During a node pool upgrade:

  1. GKE creates a new node with the updated version.
  2. The old node is cordoned (no new pods scheduled).
  3. The old node is drained (existing pods are evicted, respecting PDBs).
  4. Once all pods are safely rescheduled, the old node is deleted.

# PodDisruptionBudgets (PDBs)

PDBs tell Kubernetes how many pods of a set must remain available during voluntary disruptions (upgrades, scaling down).

Workload PDB Phase Source
Airflow scheduler minAvailable: 1 1 Airflow Helm values
Airflow webserver minAvailable: 1 1 Airflow Helm values
Kafka brokers minAvailable: 2 (of 3) 2 Strimzi operator (automatic)
OpenSearch data nodes minAvailable: 2 (of 3) 2 OpenSearch operator (automatic)
DataHub GMS minAvailable: 1 2 DataHub Helm values
DataHub Frontend minAvailable: 1 2 DataHub Helm values

# Topology spreading (Phase 2, regional cluster)

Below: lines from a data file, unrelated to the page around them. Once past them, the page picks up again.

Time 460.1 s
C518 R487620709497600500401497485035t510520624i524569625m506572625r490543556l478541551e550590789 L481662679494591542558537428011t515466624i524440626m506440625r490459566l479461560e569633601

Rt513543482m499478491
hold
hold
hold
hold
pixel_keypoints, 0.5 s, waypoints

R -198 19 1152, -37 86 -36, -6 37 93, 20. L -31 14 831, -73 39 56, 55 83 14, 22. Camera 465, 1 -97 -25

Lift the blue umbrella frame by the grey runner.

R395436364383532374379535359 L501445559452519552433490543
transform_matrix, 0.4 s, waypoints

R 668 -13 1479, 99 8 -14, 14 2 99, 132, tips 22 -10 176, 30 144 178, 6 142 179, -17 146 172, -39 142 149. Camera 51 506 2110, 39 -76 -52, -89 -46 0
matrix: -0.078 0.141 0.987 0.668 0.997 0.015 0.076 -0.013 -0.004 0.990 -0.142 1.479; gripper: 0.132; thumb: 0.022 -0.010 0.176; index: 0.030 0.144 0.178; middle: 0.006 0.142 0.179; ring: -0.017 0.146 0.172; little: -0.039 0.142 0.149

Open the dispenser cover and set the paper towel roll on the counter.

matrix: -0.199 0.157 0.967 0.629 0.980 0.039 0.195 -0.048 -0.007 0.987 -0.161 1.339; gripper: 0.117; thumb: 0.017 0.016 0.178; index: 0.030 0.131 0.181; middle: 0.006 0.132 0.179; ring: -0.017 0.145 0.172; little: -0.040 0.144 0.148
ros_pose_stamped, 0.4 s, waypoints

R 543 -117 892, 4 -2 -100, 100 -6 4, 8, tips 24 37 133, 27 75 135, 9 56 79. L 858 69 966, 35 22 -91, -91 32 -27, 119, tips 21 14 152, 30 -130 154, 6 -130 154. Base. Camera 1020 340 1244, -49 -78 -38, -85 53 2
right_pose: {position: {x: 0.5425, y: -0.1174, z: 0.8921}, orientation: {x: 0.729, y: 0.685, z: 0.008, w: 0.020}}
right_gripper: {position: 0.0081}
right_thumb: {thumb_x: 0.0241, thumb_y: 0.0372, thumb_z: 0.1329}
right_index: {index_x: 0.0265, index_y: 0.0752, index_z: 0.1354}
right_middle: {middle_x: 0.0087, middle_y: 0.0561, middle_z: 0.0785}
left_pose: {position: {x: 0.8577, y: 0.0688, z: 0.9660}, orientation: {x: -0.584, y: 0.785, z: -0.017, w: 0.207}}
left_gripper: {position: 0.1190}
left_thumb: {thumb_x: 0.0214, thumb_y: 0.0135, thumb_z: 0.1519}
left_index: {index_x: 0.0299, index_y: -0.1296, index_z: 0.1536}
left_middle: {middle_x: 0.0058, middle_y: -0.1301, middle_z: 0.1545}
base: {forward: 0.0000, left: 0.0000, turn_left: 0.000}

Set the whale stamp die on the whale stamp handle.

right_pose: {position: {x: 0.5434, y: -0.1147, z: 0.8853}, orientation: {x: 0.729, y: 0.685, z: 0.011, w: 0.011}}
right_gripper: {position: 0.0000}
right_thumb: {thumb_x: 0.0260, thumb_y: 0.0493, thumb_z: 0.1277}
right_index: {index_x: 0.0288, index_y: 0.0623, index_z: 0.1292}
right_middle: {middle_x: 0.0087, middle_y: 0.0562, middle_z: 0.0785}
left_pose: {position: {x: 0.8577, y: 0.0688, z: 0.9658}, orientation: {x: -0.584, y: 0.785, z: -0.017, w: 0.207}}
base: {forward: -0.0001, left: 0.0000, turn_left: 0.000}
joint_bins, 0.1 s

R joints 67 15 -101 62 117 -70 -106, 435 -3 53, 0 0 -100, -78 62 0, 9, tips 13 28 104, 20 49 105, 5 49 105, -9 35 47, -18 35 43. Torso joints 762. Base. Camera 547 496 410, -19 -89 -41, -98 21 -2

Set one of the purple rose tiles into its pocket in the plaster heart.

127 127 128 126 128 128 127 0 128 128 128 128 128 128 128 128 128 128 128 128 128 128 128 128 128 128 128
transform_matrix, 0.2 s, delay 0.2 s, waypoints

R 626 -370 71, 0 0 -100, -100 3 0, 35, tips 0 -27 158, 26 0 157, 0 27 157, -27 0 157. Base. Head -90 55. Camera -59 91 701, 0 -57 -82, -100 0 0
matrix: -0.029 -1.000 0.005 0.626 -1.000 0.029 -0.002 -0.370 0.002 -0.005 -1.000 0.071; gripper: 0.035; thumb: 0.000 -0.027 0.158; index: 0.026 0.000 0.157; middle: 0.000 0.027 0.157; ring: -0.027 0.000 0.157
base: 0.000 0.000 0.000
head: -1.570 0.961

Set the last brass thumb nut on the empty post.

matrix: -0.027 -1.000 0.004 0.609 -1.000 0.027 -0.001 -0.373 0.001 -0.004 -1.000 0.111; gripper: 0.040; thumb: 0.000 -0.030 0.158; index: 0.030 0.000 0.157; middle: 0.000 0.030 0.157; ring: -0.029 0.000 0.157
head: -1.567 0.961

Stateful workloads spread across zones to survive zone-level failures:

topologySpreadConstraints:
  - maxSkew: 1
    topologyKey: topology.kubernetes.io/zone
    whenUnsatisfiable: DoNotSchedule

Applied to: Kafka brokers, OpenSearch data nodes, DataHub GMS replicas (in prod). Not applicable in Phase 1 (zonal cluster).

# Maintenance window

Node auto-upgrades respect the maintenance window. Combined with surge upgrades and PDBs, upgrades happen during off-hours with zero service interruption.

# Autoscaling behavior

  • Cluster Autoscaler monitors pending pods. When pods can't schedule due to insufficient resources, it adds nodes (up to max_nodes). When nodes are underutilized for 10+ minutes, it scales down (respecting PDBs).
  • HPA (Horizontal Pod Autoscaler) scales DataHub GMS and Frontend pods based on CPU/memory utilization. Only in prod (dev uses fixed replicas).
  • Strimzi Cruise Control rebalances Kafka partitions across brokers after scaling events (Phase 2).
  • OpenSearch automatically redistributes shards when nodes join or leave the cluster (Phase 2).

# Alert on scaling limits

Cloud Monitoring alert fires when a node pool reaches its max_nodes count. This means the autoscaler cannot add more capacity and workloads may queue. See Observability.

# Ingress and TLS

# GKE Ingress (GCLB)

GKE's built-in Ingress controller provisions a Google Cloud L7 Load Balancer (GCLB) for each Ingress resource. No nginx-ingress, no Istio, no Traefik.

Advantages:

  • Zero ops: GKE manages the load balancer lifecycle.
  • Native integration with Certificate Manager for GCP-issued TLS.
  • Native integration with Cloud Armor for WAF (future).
  • Native integration with IAP for zero-trust access (future).

# Certificate Manager

TLS certificates are issued by GCP Certificate Manager. Wildcard certificate via DNS authorization:

*.data.ume.com.br → Certificate Manager → GCLB → GKE Ingress
Setting Value
Certificate type Google-managed
Authorization DNS (Cloud DNS)
Scope Wildcard (*.data.ume.com.br or similar)
Renewal Automatic (managed by GCP)

No cert-manager pods. No Let's Encrypt ACME challenges. No certificate rotation runbooks. GCP handles everything.

# Ingress routing

Host Backend Phase Notes
airflow.{domain} Airflow webserver service 1 (Story 4c) Google OIDC auth, port-forward initially
datahub.{domain} DataHub Frontend service 2 Google OIDC auth

# Terraform Configuration

GKE is provisioned via the modules/gke-standard/ local module, called from environments/{env}-01-base/gke.tf. The module uses direct Terraform resources (google_container_cluster, google_container_node_pool) and encapsulates naming, labels, and security defaults. Each environment calls the module with different parameters (machine types, node counts, location).

The module enforces:

  • Dataplane V2 (ADVANCED_DATAPATH) for built-in network policy.
  • Workload Identity on all nodes.
  • GCS FUSE CSI driver add-on (for mounting GCS buckets as volumes — used by DAG sync).
  • Shielded instances (secure boot + integrity monitoring).
  • Private nodes with public endpoint (restricted via authorized networks).
  • Legacy metadata endpoints disabled.
  • Surge upgrade defaults (max_surge=1, max_unavailable=0).
  • Mandatory labels on cluster and node pools.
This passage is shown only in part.